Sulfated poly(aspartic acid) coatings as next-generation biomimetic interfaces for blood-contacting devices.

The increasing reliance on blood-contacting medical devices underscores the need for materials that minimise thrombosis and inflammation. Devices such as stents and dialysis membranes often face complications related to clot formation and microbial colonisation. To address these challenges, this study explored the development of sulfated poly(aspartic acid) (sPASP) coatings aimed at improving haemocompatibility and reducing infection risk. PASP, a biodegradable, biocompatible polymer, and calcium chelator, served as the base material, with sulfation introduced to enhance its antithrombotic, antibacterial, and anti-inflammatory properties. Sulfate groups mimic natural anticoagulants such as heparin, potentially promoting antithrombin activity and inhibiting clot development.

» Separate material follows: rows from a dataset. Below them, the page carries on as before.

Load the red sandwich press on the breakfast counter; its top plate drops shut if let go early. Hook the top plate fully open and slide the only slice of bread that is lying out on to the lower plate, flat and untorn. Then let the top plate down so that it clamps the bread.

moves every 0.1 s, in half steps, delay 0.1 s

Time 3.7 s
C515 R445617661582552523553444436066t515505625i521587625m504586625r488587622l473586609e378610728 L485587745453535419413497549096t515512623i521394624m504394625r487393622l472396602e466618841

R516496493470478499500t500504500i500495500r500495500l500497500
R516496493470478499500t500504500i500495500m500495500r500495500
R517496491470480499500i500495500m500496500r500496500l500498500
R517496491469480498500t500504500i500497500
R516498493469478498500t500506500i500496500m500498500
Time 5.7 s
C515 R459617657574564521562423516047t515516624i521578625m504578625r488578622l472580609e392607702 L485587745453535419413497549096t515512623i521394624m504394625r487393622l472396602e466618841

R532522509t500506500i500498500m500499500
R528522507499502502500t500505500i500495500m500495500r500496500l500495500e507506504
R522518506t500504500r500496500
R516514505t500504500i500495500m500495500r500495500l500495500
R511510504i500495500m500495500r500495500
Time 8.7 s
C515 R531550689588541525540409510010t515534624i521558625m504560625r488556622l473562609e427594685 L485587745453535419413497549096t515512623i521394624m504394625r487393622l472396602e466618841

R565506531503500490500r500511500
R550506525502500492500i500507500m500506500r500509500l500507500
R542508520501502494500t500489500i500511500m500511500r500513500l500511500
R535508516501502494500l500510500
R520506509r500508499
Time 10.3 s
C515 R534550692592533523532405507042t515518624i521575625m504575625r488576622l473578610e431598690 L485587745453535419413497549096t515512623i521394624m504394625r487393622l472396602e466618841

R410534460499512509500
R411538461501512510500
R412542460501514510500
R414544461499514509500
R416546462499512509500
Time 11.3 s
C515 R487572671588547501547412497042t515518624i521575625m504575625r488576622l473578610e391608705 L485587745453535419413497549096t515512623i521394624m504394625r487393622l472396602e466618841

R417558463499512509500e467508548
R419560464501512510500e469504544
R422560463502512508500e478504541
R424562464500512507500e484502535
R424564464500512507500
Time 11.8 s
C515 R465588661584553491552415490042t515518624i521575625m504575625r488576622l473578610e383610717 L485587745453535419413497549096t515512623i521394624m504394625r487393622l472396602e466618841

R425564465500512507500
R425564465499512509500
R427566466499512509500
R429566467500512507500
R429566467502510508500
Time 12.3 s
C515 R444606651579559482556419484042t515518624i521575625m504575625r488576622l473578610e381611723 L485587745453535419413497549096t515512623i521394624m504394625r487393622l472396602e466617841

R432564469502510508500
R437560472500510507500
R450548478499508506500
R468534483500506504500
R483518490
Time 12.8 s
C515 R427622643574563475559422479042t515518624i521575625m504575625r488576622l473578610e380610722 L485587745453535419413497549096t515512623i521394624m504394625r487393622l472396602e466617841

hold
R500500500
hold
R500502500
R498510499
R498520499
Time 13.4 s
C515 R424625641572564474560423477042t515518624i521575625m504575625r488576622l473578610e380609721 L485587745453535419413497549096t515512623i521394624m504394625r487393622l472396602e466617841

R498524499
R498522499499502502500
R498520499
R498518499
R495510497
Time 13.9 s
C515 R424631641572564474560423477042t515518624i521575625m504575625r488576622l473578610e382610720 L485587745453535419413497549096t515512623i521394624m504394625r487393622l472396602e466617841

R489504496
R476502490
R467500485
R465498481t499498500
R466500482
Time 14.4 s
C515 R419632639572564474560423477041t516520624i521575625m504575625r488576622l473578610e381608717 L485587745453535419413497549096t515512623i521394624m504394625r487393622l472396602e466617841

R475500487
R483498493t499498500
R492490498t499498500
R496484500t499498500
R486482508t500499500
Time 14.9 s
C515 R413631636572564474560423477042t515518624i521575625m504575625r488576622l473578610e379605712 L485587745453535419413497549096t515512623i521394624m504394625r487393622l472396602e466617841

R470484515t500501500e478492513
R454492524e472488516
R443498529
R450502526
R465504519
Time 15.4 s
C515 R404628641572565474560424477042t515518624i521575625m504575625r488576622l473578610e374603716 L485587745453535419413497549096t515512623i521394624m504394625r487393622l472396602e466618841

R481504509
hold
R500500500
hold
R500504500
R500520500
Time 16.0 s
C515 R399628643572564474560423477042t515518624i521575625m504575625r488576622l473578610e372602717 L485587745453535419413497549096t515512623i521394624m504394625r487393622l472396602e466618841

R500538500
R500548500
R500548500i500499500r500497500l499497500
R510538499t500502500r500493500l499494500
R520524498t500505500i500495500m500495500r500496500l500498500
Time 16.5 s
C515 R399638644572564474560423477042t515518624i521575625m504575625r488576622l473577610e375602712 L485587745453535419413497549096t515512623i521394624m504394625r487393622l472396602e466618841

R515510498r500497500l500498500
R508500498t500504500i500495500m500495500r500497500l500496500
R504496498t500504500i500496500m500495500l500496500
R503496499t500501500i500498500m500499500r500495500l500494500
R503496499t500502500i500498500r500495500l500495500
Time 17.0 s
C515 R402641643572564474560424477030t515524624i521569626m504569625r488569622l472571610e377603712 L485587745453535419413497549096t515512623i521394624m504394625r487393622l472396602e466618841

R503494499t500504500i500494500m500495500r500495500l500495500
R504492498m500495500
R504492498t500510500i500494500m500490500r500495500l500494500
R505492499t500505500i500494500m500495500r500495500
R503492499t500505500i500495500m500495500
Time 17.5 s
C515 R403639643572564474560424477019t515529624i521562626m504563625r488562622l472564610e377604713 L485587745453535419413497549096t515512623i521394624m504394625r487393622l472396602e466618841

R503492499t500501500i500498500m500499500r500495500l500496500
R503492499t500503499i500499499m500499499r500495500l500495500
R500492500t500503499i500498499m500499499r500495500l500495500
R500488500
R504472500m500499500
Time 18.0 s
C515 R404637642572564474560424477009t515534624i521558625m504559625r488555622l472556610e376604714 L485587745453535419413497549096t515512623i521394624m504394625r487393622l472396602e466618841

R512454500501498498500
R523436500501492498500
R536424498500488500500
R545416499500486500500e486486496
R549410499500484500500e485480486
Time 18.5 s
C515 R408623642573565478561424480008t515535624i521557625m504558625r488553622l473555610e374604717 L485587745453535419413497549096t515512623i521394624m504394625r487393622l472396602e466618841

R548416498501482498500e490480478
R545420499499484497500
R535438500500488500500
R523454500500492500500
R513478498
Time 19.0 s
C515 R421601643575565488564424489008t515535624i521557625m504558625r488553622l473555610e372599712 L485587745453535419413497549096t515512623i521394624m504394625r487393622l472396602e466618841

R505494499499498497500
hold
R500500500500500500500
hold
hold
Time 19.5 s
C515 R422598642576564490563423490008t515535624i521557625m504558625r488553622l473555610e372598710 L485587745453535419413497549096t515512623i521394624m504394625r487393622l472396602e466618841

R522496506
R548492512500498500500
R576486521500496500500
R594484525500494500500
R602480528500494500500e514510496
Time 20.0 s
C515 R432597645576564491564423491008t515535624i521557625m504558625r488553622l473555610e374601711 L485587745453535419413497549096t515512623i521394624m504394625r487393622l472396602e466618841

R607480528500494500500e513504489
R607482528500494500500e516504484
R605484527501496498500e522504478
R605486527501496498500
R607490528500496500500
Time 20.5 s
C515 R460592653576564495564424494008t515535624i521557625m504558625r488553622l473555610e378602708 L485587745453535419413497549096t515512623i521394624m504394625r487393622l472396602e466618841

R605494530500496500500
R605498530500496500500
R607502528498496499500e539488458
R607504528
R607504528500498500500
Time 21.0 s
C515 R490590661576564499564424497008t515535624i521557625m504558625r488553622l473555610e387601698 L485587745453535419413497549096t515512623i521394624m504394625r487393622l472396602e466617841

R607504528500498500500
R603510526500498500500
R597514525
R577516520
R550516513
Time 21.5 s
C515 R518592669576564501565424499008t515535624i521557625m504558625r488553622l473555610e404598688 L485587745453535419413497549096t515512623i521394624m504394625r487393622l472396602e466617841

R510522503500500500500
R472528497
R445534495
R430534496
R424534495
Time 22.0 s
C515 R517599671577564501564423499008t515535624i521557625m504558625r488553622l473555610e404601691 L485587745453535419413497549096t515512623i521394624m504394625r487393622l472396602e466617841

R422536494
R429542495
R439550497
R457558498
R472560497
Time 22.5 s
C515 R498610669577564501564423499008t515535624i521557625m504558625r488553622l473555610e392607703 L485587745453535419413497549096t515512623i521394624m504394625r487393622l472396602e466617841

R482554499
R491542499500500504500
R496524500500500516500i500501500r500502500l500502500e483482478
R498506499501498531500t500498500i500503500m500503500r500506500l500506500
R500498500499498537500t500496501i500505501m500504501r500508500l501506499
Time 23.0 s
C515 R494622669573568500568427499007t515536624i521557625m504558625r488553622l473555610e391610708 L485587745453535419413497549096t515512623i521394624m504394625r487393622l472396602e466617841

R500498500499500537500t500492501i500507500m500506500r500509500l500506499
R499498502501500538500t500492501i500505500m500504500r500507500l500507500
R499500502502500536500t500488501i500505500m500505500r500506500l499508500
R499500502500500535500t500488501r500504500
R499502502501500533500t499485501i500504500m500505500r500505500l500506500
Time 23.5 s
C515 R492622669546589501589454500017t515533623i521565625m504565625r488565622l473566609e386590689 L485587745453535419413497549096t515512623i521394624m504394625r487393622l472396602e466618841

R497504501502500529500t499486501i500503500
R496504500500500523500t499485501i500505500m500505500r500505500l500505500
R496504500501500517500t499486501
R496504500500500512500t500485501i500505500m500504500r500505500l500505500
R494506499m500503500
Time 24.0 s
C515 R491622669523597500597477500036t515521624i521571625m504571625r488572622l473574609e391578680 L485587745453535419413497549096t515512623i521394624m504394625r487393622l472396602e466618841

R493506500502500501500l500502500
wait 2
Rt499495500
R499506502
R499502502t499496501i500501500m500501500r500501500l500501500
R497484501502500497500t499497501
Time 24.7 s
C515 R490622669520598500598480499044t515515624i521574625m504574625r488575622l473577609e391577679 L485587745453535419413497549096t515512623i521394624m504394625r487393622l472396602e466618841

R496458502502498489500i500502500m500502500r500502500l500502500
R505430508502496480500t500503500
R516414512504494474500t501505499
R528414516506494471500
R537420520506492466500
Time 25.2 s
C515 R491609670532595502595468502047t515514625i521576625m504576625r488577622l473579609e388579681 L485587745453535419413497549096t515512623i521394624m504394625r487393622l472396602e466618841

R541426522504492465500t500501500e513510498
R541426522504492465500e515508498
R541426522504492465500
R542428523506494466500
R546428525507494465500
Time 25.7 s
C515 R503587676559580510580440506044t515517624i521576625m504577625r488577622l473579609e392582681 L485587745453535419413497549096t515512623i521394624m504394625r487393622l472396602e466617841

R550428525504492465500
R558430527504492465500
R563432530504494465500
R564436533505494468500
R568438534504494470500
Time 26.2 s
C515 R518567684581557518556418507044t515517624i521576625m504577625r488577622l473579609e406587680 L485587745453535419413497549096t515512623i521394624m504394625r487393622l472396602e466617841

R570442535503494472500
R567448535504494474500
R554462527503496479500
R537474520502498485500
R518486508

The coatings were fabricated via a simplified one-pot process on polydopamine-modified substrates. The degree of sulfation was systematically varied from 10% to 80% to optimise the material's performance and thoroughly evaluated across multiple dimensions of blood compatibility. Assessments included surface physicochemical properties, protein adsorption, platelet adhesion, antithrombotic efficacy, cellular compatibility, and antibacterial activity, under static and dynamic conditions. Notably, sPASP with a sulfation degree of 40% exhibited the most favourable blood compatibility, demonstrating strong potential compared to heparin-mimicking polysaccharide coatings. In addition, the material exhibited excellent in vivo biocompatibility in implantation models, further underscoring its promise as a high-performance, multifunctional biomimetic interface for blood-contacting biomedical applications.